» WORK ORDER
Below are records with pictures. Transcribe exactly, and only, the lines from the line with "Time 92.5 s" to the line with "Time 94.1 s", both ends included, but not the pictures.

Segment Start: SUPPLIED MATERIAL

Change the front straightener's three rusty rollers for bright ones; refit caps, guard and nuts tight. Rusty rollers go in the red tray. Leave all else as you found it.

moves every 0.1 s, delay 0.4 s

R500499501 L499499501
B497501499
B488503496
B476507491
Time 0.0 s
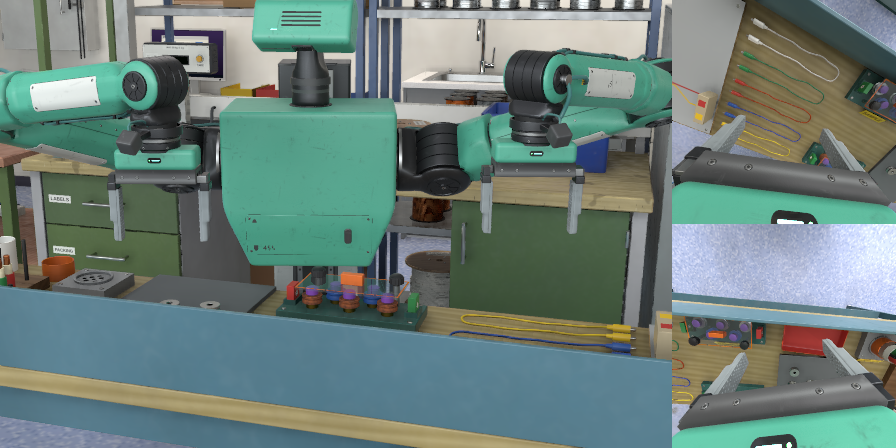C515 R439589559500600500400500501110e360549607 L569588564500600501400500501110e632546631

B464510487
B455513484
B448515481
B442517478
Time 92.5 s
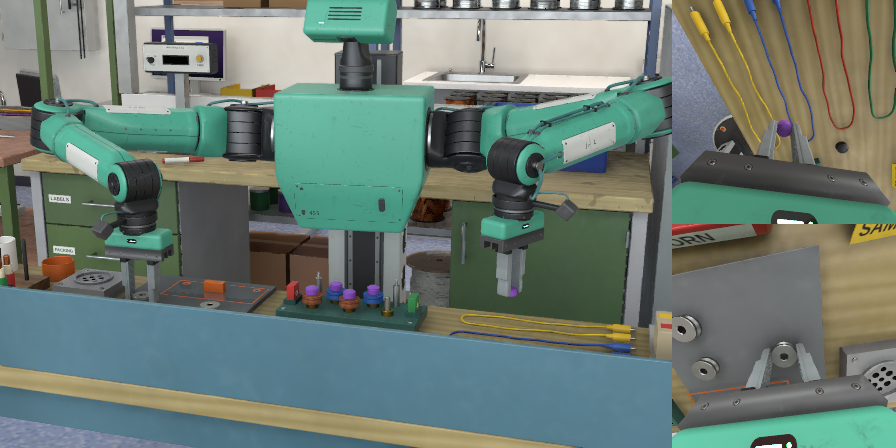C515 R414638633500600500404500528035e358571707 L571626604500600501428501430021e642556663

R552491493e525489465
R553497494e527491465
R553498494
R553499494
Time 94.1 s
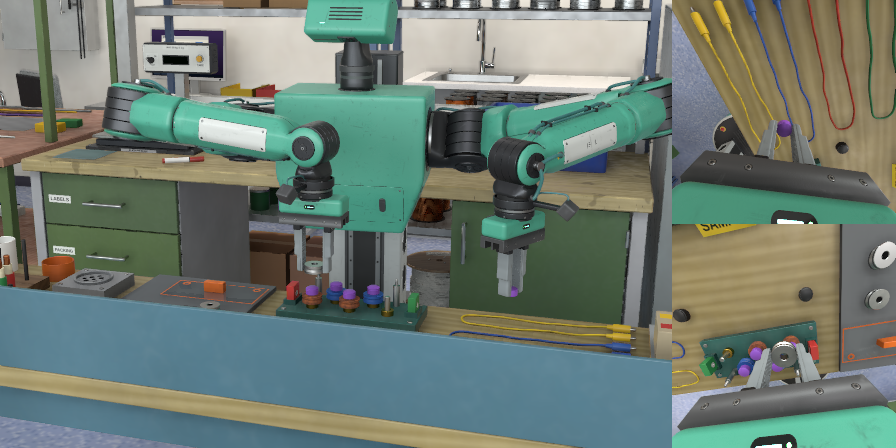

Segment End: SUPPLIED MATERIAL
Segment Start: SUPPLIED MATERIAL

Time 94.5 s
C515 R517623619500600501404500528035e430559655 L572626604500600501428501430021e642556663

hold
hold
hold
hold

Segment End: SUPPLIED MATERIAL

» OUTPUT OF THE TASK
Time 92.5 s
C515 R414638633500600500404500528035e358571707 L571626604500600501428501430021e642556663

R552491493e525489465
R553497494e527491465
R553498494
R553499494
Time 94.1 s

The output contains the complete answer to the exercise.